Зрелище это было не для проснувшегося города. Рыдания остановились у меня в горле. С беспредельным возмущением следила я за этими несчастными, убитыми горем рабочими, провожавшими своих замученных покойников. Не опоздай поезд на 12 часов, я бы никогда этого не увидела».
Айседора была до глубины души поражена произошедшей трагедией: «Если бы я этого не видела, вся моя жизнь пошла бы по другому пути. Тут, перед этой нескончаемой процессией, перед этой трагедией я поклялась отдать себя и свои силы на служение народу и униженным вообще», — пишет она в своей книге. В дальнейшем Дункан провозгласит себя революционеркой и будет рассказывать о расстреле мирной демонстрации так, словно видела происходящее собственными глазами. Но на то и артистическая натура, чтобы глубоко чувствовать и сопереживать. Вот как описывает события 9-го января Максим Горький: «Казалось, что больше всего в груди людей влилось холодного, мертвящего душу изумления. Ведь за несколько ничтожных минут перед этим они шли, ясно видя перед собою цель пути, перед ними величаво стоял сказочный образ… Два залпа, кровь, трупы, стоны и — все встали перед серой пустотой, бессильные, с разорванными сердцами».
Наконец добравшись до гостиницы и устроившись в своем роскошном номере, Айседора бросилась в кровать и уснула. А пока она отдыхала, ее комнаты точно по волшебству наполнялись живыми цветами. Никто не пытался разбудить уставшую с дороги танцовщицу, импресарио мирно дожидался мисс Дункан, и когда та проснется и облачится в пеньюар, разрешит горничной впустить к ней визитера. Он вошел, неся перед собой роскошный букет белых цветов.

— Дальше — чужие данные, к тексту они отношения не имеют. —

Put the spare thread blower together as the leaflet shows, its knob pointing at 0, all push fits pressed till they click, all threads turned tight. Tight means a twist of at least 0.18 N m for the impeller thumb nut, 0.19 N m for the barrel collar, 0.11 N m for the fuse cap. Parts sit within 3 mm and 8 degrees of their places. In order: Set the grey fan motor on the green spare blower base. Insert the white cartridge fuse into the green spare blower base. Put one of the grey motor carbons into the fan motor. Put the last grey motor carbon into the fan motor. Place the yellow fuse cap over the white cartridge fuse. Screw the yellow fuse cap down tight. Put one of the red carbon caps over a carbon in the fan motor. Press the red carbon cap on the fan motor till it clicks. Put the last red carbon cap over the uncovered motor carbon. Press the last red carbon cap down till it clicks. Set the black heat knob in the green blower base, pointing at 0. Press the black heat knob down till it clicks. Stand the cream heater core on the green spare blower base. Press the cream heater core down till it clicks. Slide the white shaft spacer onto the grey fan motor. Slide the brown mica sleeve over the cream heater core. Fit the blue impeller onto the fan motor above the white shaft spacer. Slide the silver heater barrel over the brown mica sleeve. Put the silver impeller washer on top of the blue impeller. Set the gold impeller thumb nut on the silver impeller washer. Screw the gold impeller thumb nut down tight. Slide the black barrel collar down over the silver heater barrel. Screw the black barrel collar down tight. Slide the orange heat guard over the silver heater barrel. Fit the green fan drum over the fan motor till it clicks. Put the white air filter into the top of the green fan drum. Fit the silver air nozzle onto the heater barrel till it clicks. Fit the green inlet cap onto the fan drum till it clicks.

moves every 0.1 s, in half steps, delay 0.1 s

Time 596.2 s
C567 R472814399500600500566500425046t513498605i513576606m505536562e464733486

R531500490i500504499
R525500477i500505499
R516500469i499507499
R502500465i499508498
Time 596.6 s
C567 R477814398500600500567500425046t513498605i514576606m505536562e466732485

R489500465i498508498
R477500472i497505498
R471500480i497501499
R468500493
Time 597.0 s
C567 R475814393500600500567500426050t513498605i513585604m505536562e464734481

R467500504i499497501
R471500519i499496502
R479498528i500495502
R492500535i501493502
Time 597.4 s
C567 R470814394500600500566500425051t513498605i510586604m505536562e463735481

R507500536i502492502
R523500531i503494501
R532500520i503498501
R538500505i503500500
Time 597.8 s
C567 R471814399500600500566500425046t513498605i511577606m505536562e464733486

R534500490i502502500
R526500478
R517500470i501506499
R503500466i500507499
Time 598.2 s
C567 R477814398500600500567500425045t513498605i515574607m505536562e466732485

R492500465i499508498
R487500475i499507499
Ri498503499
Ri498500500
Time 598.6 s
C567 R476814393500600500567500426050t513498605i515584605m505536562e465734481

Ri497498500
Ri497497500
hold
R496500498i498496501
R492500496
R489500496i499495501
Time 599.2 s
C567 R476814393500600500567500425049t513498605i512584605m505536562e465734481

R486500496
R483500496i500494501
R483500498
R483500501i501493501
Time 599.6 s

«Эти цветы для вас», — шепчет импресарио, предлагая Дункан примерить длинную, почти до пола белую шубку. Такую нежную и пушистую — дух захватывает. А еще мягкую, тоже меховую шляпку и сапожки. На ручки ее надеты теплые перчатки, но ей тут же протягивают снежно-белую муфточку. Мороз шутить не любит, они же теперь поедут кататься. Совсем чуть-чуть, чтобы привыкнуть. А потом сразу же обедать.
12 января Дункан танцует в зале Дворянского собрания. Для выступления выбрана музыка Шопена, все те же сделавшиеся привычными атрибутами «той самой Дункан» знаменитые голубые занавеси, туника из просвечивающего газа. Уже после первого танца публика разразилась аплодисментами, танцовщица как нельзя больше понравилась русскому высшему обществу. Теперь пришел черед завоевать сердца художественной элиты. В России властвовал классический балет, а Дункан боялась встречи с балетными актерами. Обычно эта публика относилась к Айседоре свысока, не считая ее достойной. В театре Вагнера перед ее репетицией на сцене были рассыпаны крохотные гвозди, и она сильно травмировала стопы. В России Дункан стала свидетелем еще одного чуда — артисты балета сами стремились подружиться с приезжей знаменитостью. На следующий день после выступления в Дворянском собрании к ней в гостиницу пожаловала героиня нашей первой повести — сама Кшесинская! Матильда Феликсовна заглянула к Айседоре, приветствуя ее от имени русского балета и от себя лично, и тут же пригласила на вечерний парадный спектакль в Мариинский театр. Это был не просто входной билет — за Айседорой прислали устланную мехами карету, закутавшись в которые она не замерзла, хотя и была легкомысленно одета в свой белый хитон и сандалии. В театре ее встретили и проводили в ложу первого яруса, в которую заранее принесли цветы и конфеты.